Mutations in the polymerase gamma-1 (POLG1) gene, encoding the catalytic subunit of the mtDNA-specific polymerase-γ, compromise the stability of mitochondrial DNA (mtDNA) and are responsible for numerous clinical presentations as autosomal dominant or recessive progressive external ophthalmoplegia (PEO), sensory ataxia, neuropathy, dysarthria and ophthalmoparesis (SANDO), spinocerebellar ataxia with epilepsy (SCAE) and Alpers syndrome.POLG1 mutations result in extremely heterogeneous phenotypes which often have overlapping clinical findings, making it difficult to categorize patients into syndromes, and genotype-phenotype correlations are still unclear.We describe a new family with a particular spectrum of clinical signs, that carried the c.752C>T mutation in exon 3 (T251I) and the c.1760C>T in exon 10 (P587L) in cis.
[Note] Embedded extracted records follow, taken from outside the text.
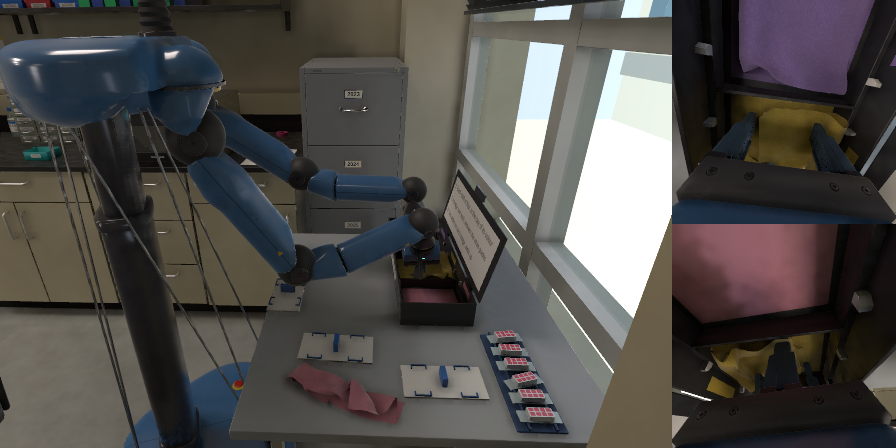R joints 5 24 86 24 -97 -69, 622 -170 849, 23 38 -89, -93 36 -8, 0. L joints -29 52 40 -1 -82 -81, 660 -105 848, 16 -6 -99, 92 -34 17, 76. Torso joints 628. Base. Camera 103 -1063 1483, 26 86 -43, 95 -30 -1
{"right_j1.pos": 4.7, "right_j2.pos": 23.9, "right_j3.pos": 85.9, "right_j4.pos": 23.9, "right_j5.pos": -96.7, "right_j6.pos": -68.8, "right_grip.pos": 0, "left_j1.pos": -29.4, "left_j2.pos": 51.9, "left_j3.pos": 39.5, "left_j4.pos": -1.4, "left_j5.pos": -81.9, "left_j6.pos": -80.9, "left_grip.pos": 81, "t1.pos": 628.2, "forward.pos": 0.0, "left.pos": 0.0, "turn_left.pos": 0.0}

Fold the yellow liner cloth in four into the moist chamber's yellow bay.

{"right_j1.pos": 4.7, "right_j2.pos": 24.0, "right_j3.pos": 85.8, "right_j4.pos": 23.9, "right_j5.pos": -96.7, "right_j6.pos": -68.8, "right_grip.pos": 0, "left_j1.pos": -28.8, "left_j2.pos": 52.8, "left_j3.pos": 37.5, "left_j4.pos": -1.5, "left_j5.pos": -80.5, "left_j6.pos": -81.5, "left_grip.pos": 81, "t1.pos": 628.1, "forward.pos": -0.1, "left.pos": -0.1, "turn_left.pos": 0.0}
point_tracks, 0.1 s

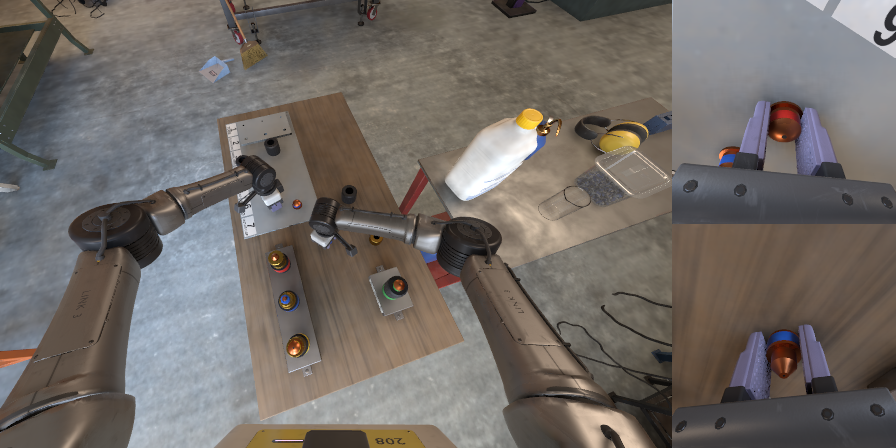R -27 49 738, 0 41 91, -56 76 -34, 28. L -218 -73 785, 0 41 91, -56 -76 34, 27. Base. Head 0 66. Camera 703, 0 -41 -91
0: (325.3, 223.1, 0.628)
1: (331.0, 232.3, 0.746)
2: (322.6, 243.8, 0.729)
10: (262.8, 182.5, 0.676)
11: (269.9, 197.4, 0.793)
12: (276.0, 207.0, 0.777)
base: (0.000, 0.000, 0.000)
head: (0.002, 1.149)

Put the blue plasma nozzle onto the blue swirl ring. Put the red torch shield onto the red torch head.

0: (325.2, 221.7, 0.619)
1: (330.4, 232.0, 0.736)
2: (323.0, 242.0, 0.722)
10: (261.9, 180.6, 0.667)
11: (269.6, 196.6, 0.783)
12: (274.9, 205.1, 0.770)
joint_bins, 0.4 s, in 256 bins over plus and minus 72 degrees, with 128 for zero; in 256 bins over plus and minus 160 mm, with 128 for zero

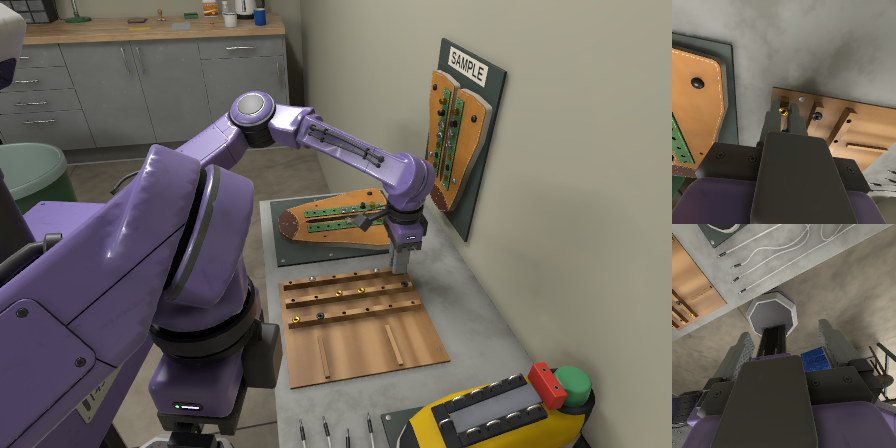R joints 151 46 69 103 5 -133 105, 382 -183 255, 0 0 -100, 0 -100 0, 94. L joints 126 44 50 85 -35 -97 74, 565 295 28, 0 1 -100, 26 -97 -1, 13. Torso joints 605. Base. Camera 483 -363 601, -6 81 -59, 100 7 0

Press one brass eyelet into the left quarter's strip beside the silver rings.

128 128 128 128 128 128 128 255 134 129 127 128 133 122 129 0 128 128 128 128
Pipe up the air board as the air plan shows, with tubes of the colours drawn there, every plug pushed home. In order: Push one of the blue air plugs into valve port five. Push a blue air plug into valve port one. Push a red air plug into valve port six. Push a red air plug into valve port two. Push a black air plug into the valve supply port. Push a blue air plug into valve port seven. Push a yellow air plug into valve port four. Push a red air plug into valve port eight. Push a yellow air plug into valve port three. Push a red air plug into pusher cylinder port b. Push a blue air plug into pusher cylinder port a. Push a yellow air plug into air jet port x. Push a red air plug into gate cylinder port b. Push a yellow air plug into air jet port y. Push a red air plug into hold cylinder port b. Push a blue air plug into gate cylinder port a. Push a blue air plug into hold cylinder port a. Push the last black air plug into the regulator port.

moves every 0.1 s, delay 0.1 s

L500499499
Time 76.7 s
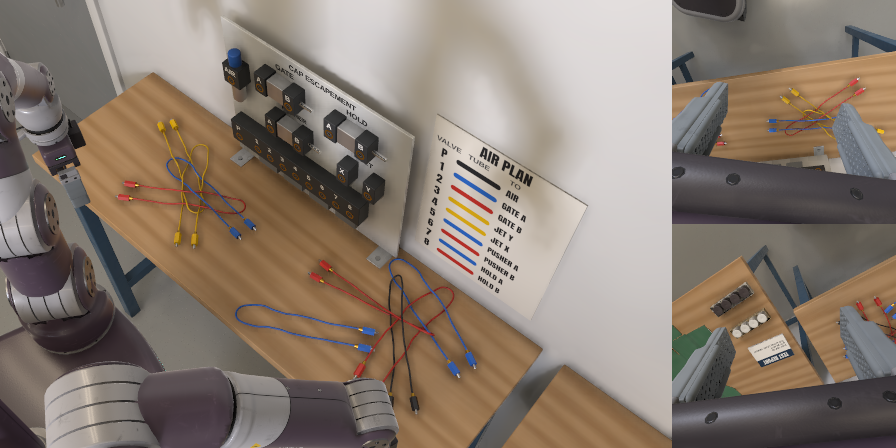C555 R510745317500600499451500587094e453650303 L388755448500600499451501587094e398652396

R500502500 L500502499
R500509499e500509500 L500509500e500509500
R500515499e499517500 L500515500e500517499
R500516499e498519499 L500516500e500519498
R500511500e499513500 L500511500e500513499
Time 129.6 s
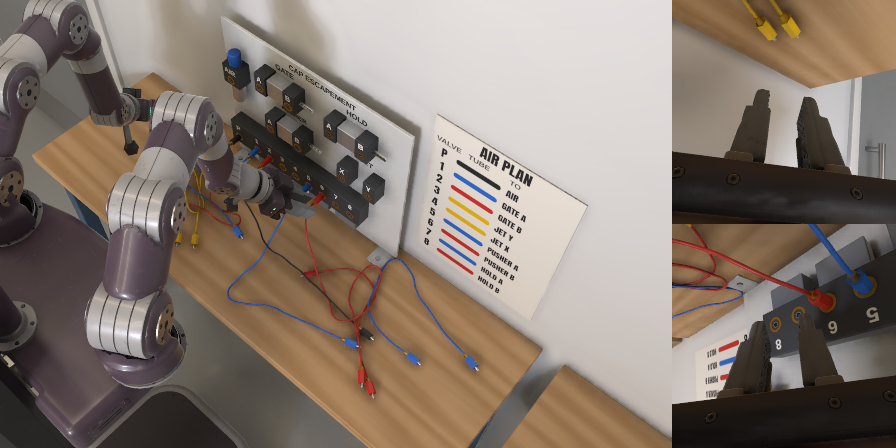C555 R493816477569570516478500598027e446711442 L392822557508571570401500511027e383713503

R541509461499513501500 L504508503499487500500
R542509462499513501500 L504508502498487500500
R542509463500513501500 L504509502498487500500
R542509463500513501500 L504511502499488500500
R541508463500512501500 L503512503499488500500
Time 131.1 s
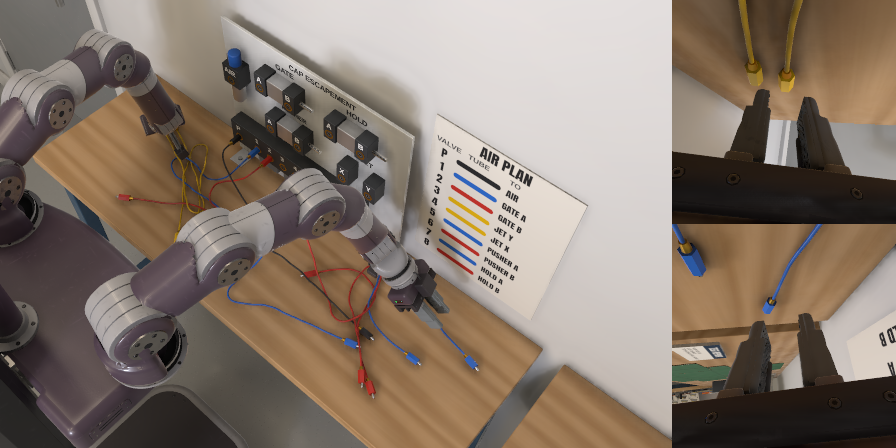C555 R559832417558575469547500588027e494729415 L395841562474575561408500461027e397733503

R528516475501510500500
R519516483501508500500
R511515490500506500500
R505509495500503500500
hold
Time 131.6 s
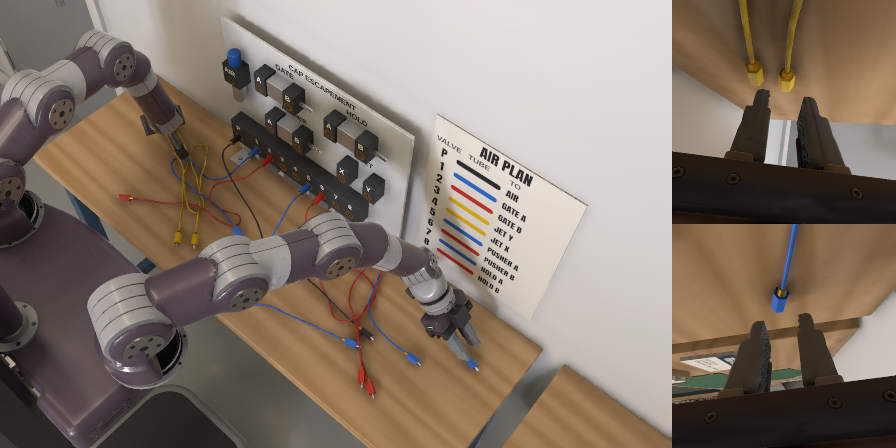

These mutations were associated in the proband and in her brother with the new probably pathogenic mutation c.347C>A in exon 2 (P116Q).The proband presented a progressive cognitive impairment, mild myopathy, dilated cardiac right atrium and posterior white matter mild signal alteration, while her brother had migraine, mild myopathy, palpebral ptosis and posterior white matter mild signal alteration. Their mother and their sister carried the in cis T251I and the P587L mutations. The first presented neurosensorial hypoacusia, fatigue, heart block and a cerebral arteriovenous malformation nidus, while the latter had borderline intellectual functioning and signs of muscular involvement. Their father, with the P116Q mutation, had diabetes and myopathy.The complexity of the genotype-phenotype correlations associated with POLG1 mutations is reinforced in this work as evidenced by the presence of different clinic features in patients carrying the same mutations.

Original languageEnglish
Pages (from-to)333-339
Number of pages7
JournalNeuromuscular Disorders
Volume25
Issue number4
DOIs
Publication statusPublished - Apr 1 2015

Keywords

  • Gene mutation
  • Mental retardation
  • Mitochondrial disease
  • Polymerase gamma

ASJC Scopus subject areas

  • Clinical Neurology
  • Pediatrics, Perinatology, and Child Health
  • Genetics(clinical)
  • Neurology
  • Medicine(all)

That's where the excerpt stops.